First, I have changed my stance slightly from just society to a more justification standpoint. If someone attacks me with a knife I will defend myself because I think I have a right to life, no matter if society thinks I do or not. Like morals, how strong someone believes in which rights are worth defending are individual decisions, but society will play a role in molding and enforcing those rights.
Since right to life is basically universally accepted I will not get into that right now but if we look at the difference between gun culture in country of America, where belief in the right to bear arms is extremely high, and Britain, where belief in the right to bear arms is lower. Now, it is stupid to say that genetics has anything to do with views because most "rednecks" (I am not using that in a bad way, just a label for whites that live in the country in lack of better word) are Brits, so we can narrow that down to sociological effects.
In "redneck America", the feeling that we have a strong right to bear arms is enforced socially in many ways (preaching, seeing guns in households, learning to shoot guns early, learning importance of guns and gun safety, media) while that enforcement is not present in Britain so it is only natural for "redneck America" to defend the right to bear arms more than in Britain. These are obviously generalizations, it is extremely possible that someone raised in "redneck America" doesn't believe so highly about zero gun laws while there is an equally high possibility that someone in Britain thinks about gun laws in the same way as you Radar.

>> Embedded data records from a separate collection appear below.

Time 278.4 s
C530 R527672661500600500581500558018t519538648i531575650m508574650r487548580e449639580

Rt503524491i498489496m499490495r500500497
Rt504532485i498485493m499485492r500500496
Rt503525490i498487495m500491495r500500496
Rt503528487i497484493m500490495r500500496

That is how I believe rights work. They seem to work in the same way I have seen morals work.
Now I will try to dwell into right to life. Now, as I said earlier, I haven't met a single person that doesn't think they have a right to life so not only will every society have a strong social enforcement of the right to life, the individuals that do stray from that will not last long and will be wiped from the gene pool. So assuming that everyone believes they have a right to life, our views come together where there is ideally no justification to taking a life. It would be seen the same, but just not to that extreme, as a group that forces another group to have extreme gun laws against their will or a group that forces another group to have zero gun laws when they do want some.

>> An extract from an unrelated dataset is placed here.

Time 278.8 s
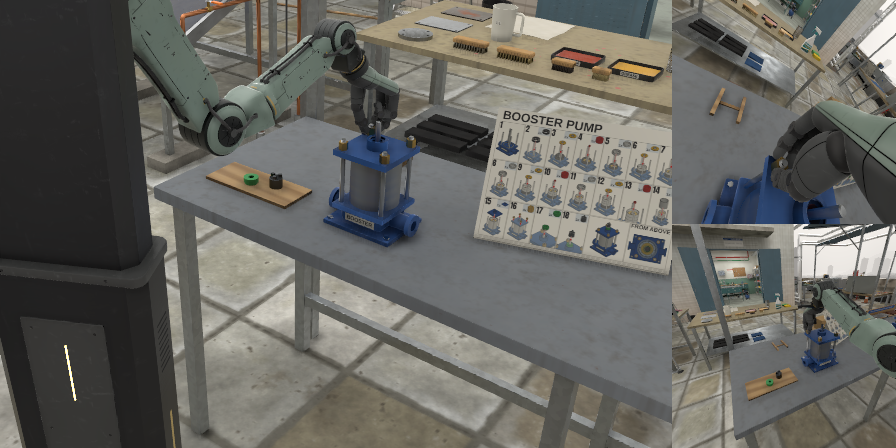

If a group does not want the right to own assault rifles, then enforce gun laws, its their choice. If a group does want the right to own assault rifles, then don't have gun laws, its their choice. If you live in a society where the sociological voice goes against your personal views, you can either deal with it, fight to get it changed, or move.
To answer your questions more throughly, when I say society, I am making a generalization about what that society says. It obviously gets extremely complicated when we deal with societies that are split on issues and getting into subgroups ("redneck" and Urban America are different societies but both part of American society).
Hopefully that explains my view that guns laws should be democratically voted on and enforced by state, country, or city governments because "redneck" and urban America have such different views on gun laws and rights a universal law would screw over one of the two groups. It makes things more complicated but it is the only solution that does not totally violate a group's wishes.